Hopkins statistic: If the value of Hopkins statistic is close to
1 (far above 0.5), then we can conclude that the dataset is significantly
clusterable. The statistic is calculated using the correct formula from
Cross and Jain (1982) with exponent d=D where D is the dimensionality
(number of columns) of the data. Under the null hypothesis of spatial
randomness, the Hopkins statistic follows a Beta(n, n) distribution.

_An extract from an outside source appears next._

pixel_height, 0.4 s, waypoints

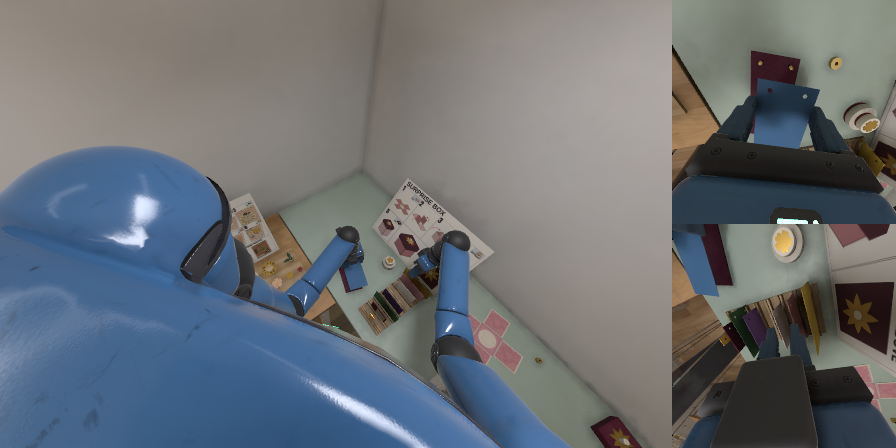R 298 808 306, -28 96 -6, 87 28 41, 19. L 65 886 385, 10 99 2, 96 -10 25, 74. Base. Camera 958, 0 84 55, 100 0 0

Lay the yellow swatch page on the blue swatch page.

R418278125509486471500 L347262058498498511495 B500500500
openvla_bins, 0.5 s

Note on interpretation: This function returns the Hopkins statistic H
where values close to 1 indicate clusterable data. Some other packages (e.g.,
performance::check_clusterstructure) return 1-H, where values close to
0 indicate clusterability. Always check the documentation of the specific
implementation you are using.
Breaking change: factoextra uses the corrected Hopkins statistic
formula (Wright 2022). Results differ from legacy factoextra and a one-time
warning is emitted. Set options(factoextra.warn_hopkins = FALSE) to
silence the warning.
For large datasets, nearest-neighbor distances are computed with a low-memory
fallback when the full pairwise matrix would exceed
getOption("factoextra.hopkins.max_matrix_cells", 2e7) cells.
VAT (Visual Assessment of cluster Tendency): The VAT detects the
clustering tendency in a visual form by counting the number of square shaped
dark (or colored) blocks along the diagonal in a VAT image.